In some cases, drift reached tens of meters per hour, significantly compromising data integrity. These issues often required extensive post-processing corrections or the development of custom algorithms to repair faulty datasets, sometimes adding hundreds of man-hours to a project.

Seeking a more robust and efficient solution, Skava transitioned to the Nortek Nucleus 1000, an integrated INS and DVL system designed specifically for subsea navigation in challenging environments.

Improved performance and efficiency

By combining INS and DVL technologies into a single, tightly coupled unit, the Nucleus 1000 simplifies integration while significantly improving performance. Navigation drift was reduced from tens of meters per hour to near-centimeter-level stability over time, resulting in improved trajectory control and data alignment.

“The impact was immediate and measurable,” says Rossell. “Tasks related to navigation adjustments during processing were reduced by at least fifty percent, and overall workflows saw time savings of up to two weeks, equivalent to approximately one hundred man-hours.”

The improved system stability also eliminated the need for dataset repair, removing a major source of operational inefficiency and uncertainty.

“Implementing the Nortek Nucleus 1000 has significantly improved our setup times, data quality, and processing efficiency,” Rossell adds. “Nortek’s technical support has also been a major advantage.”

Enhancing data quality and confidence

Improved navigation accuracy directly enhances the quality of 3D models generated from sonar data. Fine structural details such as anchor bolts and reinforcements can now be consistently resolved. Even in long, straight tunnel sections exceeding fifty meters, the system demonstrates negligible drift, ensuring reliable geometric representation and accurate georeferencing.
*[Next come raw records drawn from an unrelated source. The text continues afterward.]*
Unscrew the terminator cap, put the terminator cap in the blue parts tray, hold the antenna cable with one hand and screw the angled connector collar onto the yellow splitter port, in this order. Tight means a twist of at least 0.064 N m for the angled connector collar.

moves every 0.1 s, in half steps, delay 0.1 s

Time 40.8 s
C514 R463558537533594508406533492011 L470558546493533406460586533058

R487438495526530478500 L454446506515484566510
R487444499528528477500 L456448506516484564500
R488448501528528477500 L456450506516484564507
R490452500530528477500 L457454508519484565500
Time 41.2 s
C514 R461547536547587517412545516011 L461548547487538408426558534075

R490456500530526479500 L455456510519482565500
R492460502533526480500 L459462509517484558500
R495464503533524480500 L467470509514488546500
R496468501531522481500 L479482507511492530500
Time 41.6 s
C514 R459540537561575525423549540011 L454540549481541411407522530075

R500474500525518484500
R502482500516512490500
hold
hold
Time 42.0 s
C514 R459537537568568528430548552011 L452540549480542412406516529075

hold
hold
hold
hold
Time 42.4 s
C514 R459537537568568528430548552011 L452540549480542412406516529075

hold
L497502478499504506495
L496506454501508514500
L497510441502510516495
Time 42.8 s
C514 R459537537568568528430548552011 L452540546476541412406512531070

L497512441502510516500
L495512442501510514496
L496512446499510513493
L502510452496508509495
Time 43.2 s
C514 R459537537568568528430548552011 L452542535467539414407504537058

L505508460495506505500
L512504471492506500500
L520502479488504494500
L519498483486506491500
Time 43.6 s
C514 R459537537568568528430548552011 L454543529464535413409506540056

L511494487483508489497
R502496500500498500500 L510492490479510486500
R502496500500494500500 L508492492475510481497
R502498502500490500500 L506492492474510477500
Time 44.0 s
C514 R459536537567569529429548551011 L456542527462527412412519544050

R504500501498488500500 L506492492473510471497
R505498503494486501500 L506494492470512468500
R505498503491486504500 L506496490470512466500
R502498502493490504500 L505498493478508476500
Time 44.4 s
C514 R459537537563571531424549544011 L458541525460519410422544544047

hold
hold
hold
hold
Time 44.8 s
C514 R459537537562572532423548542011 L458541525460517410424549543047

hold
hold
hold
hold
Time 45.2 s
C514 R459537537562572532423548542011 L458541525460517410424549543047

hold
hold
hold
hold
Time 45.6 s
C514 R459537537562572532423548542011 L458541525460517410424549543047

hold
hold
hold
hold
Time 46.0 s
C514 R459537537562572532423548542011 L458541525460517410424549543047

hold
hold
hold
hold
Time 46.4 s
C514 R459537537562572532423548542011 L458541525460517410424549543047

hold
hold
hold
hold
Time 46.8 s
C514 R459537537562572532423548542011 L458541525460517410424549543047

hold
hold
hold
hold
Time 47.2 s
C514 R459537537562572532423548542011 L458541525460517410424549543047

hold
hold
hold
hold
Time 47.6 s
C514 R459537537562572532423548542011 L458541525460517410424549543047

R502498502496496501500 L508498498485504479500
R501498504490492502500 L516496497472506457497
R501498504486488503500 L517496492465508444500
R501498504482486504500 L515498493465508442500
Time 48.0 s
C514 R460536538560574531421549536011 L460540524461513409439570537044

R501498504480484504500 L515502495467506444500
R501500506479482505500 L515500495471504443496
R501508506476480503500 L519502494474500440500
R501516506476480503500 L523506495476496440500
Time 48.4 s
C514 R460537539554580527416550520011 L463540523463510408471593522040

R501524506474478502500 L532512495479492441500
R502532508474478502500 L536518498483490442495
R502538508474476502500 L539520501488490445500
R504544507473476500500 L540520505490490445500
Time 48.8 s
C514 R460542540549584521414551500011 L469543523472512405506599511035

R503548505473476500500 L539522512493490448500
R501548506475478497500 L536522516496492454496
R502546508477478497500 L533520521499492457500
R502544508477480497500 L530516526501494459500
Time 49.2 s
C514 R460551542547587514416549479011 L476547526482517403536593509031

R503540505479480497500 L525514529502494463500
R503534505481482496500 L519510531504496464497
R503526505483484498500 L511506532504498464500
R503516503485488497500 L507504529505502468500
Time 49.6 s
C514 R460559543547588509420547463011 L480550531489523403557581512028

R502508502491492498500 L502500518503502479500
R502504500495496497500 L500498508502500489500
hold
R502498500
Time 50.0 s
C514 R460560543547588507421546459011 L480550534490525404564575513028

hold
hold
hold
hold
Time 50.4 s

The integrated design also simplifies ROV configuration by reducing the number of components that need to be installed, calibrated, and maintained. This not only shortens setup times but also improves vehicle maneuverability by minimizing payload size and weight.

Reliable performance in complex environments

Hydroelectric tunnels often contain steel reinforcements that can introduce localized magnetic disturbances. While such challenges remain inherent to the environment, the Nucleus system’s robust sensor fusion and real-time diagnostics help mitigate their impact.

Reliability is critical for reducing operational risk. Prior to adopting the Nucleus 1000, failures in bottom tracking or attitude estimation occasionally resulted in unusable datasets and costly rework. With the new system, these risks have been significantly reduced.

Skava aims to deliver positioning accuracy of under one meter across all projects. The improved stability and consistency provided by the Nucleus system have strengthened their ability to meet these expectations while increasing confidence in the final deliverables.

Transforming underwater inspection workflows

The adoption of the Nortek Nucleus 1000 has not changed the fundamental nature of Skava’s services, but it has transformed how those services are delivered. By improving navigation accuracy, reducing operational complexity, and streamlining data processing, the system enables faster, more reliable, and higher-quality inspections in some of the most challenging underwater environments.